There are 5 people who have commit access to the bitcoin reference implementation (aka. “bitcoin-core”), and they vary significantly in their concerns on the issue.
The Bitcoin Users’ Perspective
From the bitcoin users perspective, blocks should be infinite, and fees zero or minimal. This is the basic position of respected (but non-bitcoin-core) developer Mike Hearn, and has support from bitcoin-core ex-lead Gavin Andresen. They work on the wallet and end-user side of bitcoin, and they see the issue as the most urgent. In an excellent post arguing why growth is so important, Mike raises the following points, which I’ve paraphrased:
- Currencies have network effects.

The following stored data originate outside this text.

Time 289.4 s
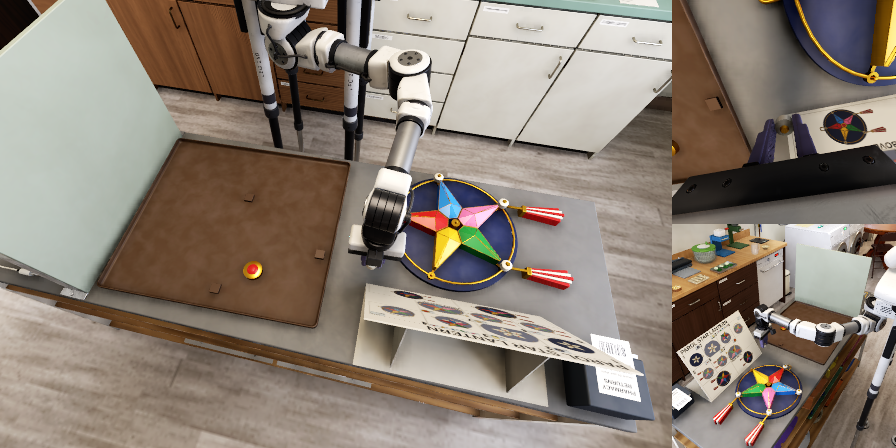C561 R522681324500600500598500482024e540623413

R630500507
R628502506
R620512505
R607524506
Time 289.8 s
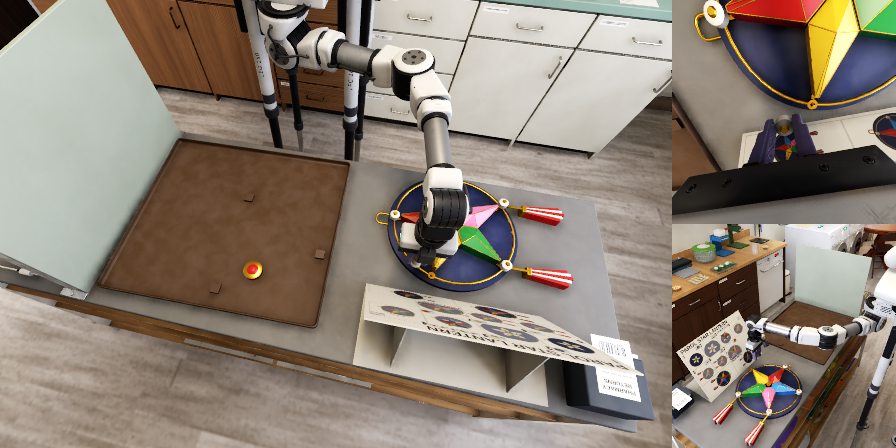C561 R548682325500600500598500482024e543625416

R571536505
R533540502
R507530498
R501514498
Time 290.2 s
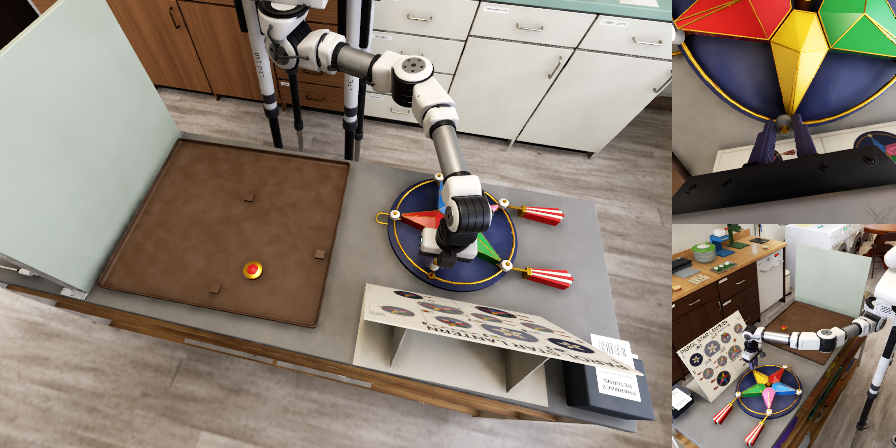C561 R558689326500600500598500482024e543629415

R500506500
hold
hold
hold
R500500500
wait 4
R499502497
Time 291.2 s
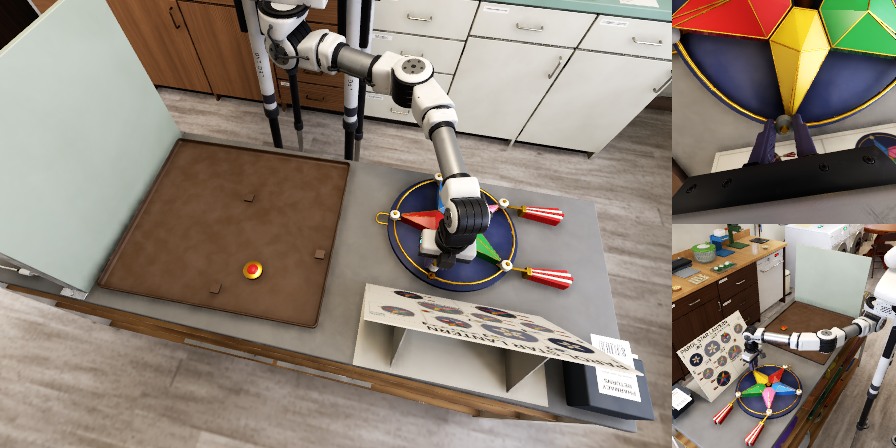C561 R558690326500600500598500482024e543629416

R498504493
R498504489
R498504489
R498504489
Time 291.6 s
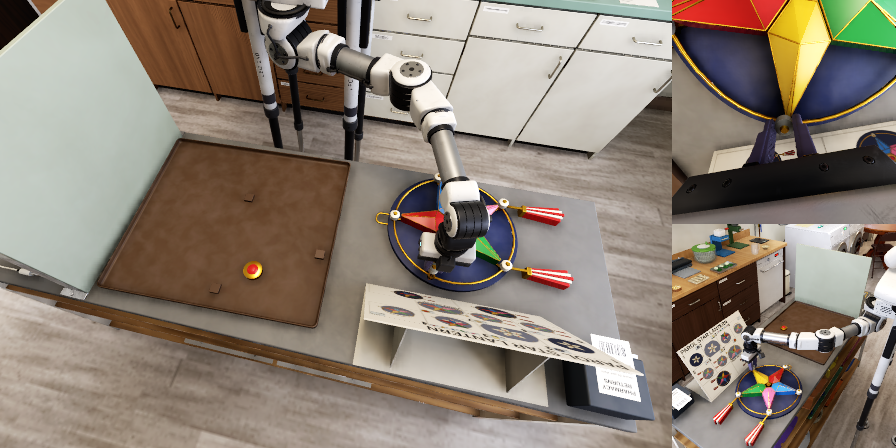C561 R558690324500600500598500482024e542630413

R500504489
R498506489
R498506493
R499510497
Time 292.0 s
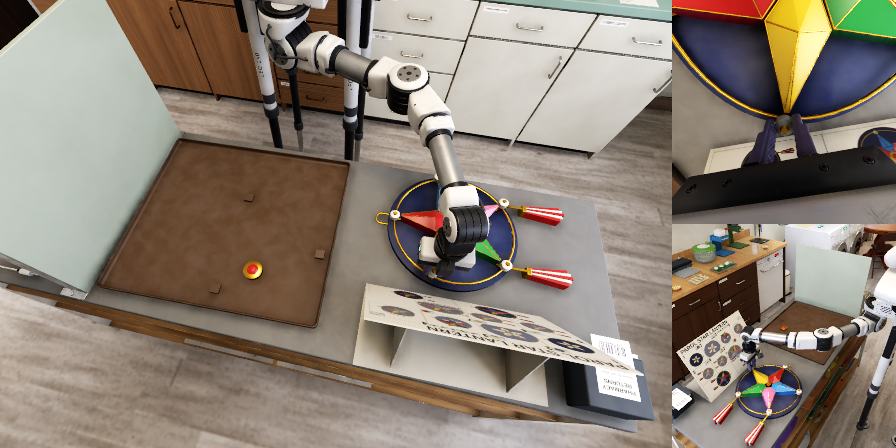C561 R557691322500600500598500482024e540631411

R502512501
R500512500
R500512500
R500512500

A currency that has few users is simply not competitive with currencies that have many.
- A decentralised currency that the vast majority can’t use doesn’t change the amount of centralisation in the world. Most people will still end up using banks, with all the normal problems.

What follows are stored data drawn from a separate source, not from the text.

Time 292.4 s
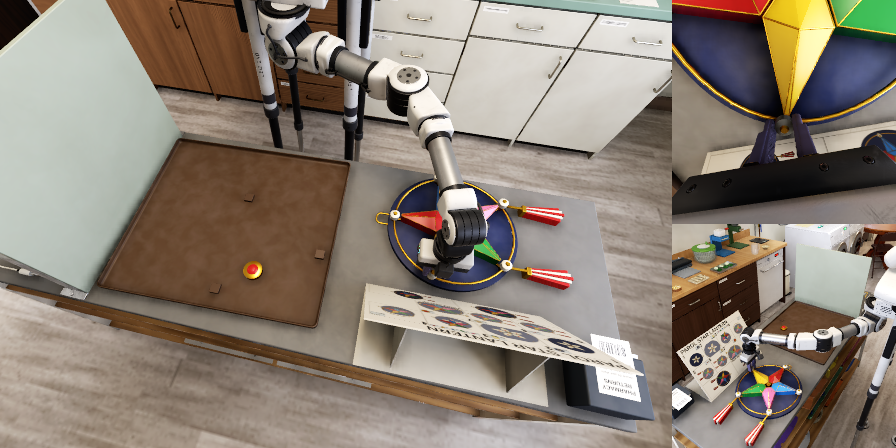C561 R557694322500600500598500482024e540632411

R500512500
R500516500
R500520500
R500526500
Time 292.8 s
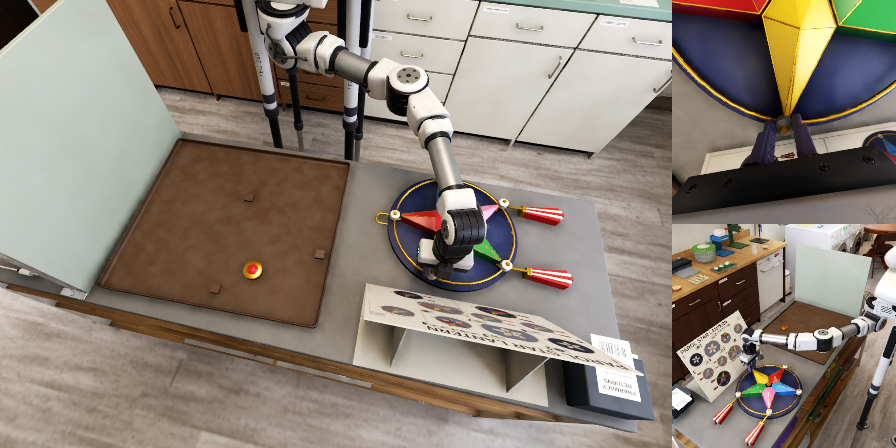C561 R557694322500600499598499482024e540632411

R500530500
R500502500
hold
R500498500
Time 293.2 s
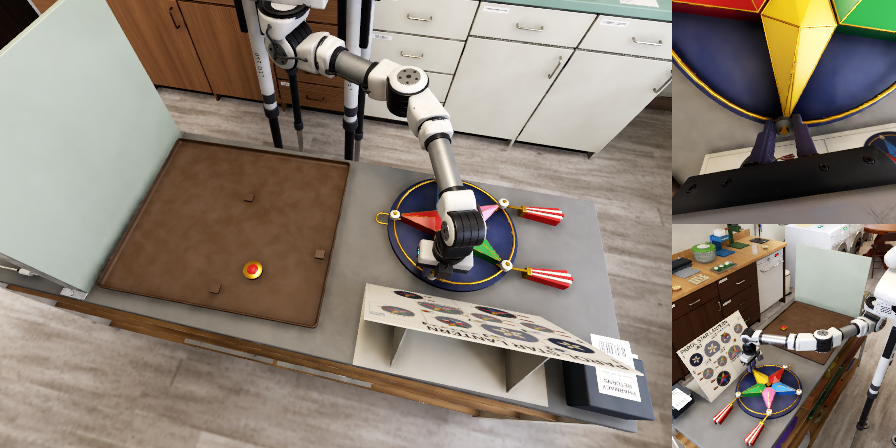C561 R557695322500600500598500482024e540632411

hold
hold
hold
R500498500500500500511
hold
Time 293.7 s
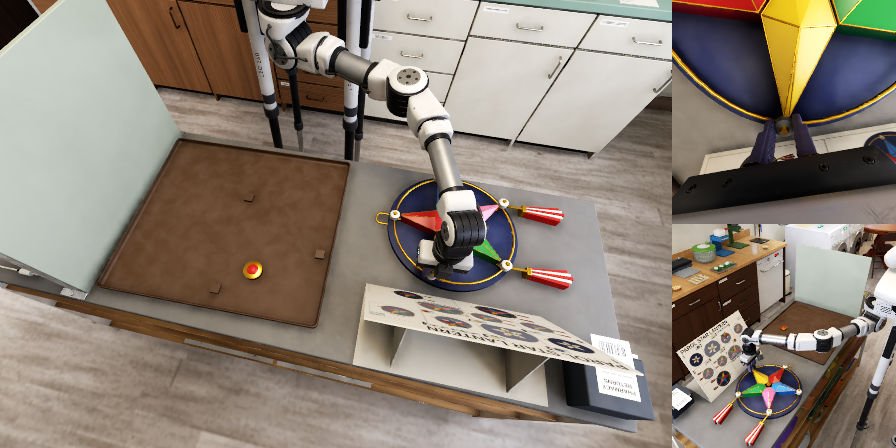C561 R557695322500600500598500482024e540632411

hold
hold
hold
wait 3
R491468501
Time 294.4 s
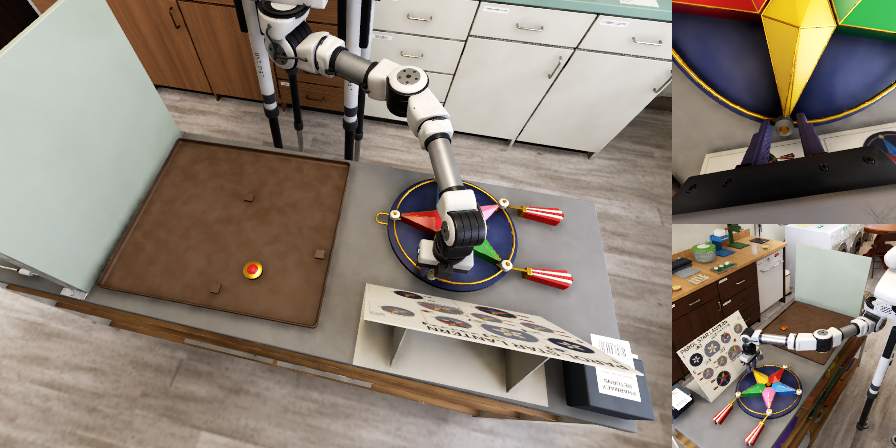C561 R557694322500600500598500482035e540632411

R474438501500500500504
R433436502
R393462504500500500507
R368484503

- Growth is a part of the social contract. It always has been.
- Businesses will only continue to invest in bitcoin and build infrastructure if they are assured that the market will grow significantly.
- Bitcoin needs users, lots of them, for its political survival. There are many people out there who would like to see digital cash disappear, or be regulated out of existence.
At this point, it’s worth mentioning another bitcoin-core developer: Jeff Garzik. He believes that the bitcoin userbase has been promised that transactions will continue to be almost free. When a request to change the default mining limit from 750kb to 1M was closed by the bitcoin lead developer Wladimir van der Laan as unimportant, Jeff saw this as a symbolic moment:
— Jeff Garzik (@jgarzik) July 21, 2015
What Happens If We Don’t Increase Soon?
Mike Hearn has a fairly apocalyptic view of what would happen if blocks fill. That was certainly looking likely when the post was written, but due to episodes where the blocks were full for days, wallet designers are (finally) starting to estimate fees for timely processing (miners process larger fee transactions first). Some wallets and services didn’t even have a way to change the setting, leaving users stranded during high-volume events.
It now seems that the bursts of full blocks will arrive with increasing frequency; proposals are fairly mature now to allow users to post-increase fees if required, which (if all goes well) could make for a fairly smooth transition from the current “fees are tiny and optional” mode of operation to a “there will be a small fee”.
But even if this rosy scenario is true, this
begsavoids the bigger question of how high fees can become before bitcoin becomes useless. 1c? 5c? 20c? $1?
So What Are The Problems With Increasing The Blocksize?
In a word, the problem is miners. As mining has transitioned from a geek pastime, semi-hobbyist, then to large operations with cheap access to power, it has become more concentrated.
The only difference between bitcoin and previous cryptocurrencies is that instead of a centralized “broker” to ensure honesty, bitcoin uses an open competition of miners. Given bitcoin’s endurance, it’s fair to count this a vital property of bitcoin. Mining centralization is the long-term concern of another bitcoin-core developer (and my coworker at Blockstream), Gregory Maxwell.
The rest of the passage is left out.